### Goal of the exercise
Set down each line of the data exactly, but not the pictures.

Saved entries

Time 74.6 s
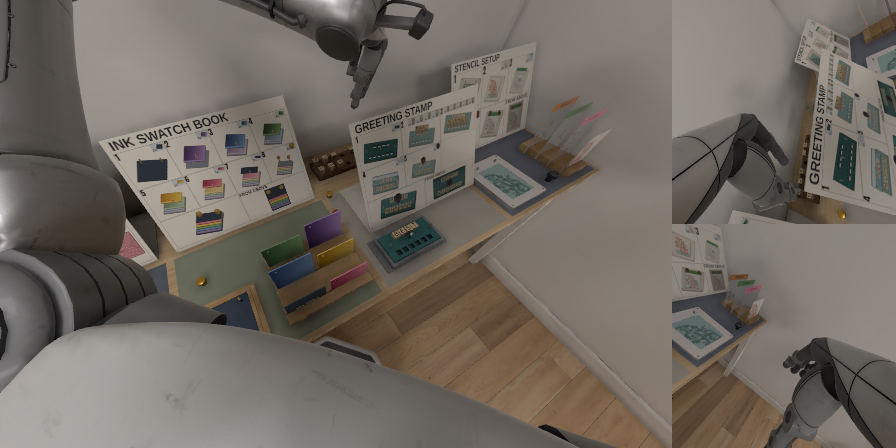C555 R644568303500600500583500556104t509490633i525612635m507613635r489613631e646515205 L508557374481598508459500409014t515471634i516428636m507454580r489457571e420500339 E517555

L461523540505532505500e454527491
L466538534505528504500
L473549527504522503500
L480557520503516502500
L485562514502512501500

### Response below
Time 74.6 s
C555 R644568303500600500583500556104t509490633i525612635m507613635r489613631e646515205 L508557374481598508459500409014t515471634i516428636m507454580r489457571e420500339 E517555

L461523540505532505500e454527491
L466538534505528504500
L473549527504522503500
L480557520503516502500
L485562514502512501500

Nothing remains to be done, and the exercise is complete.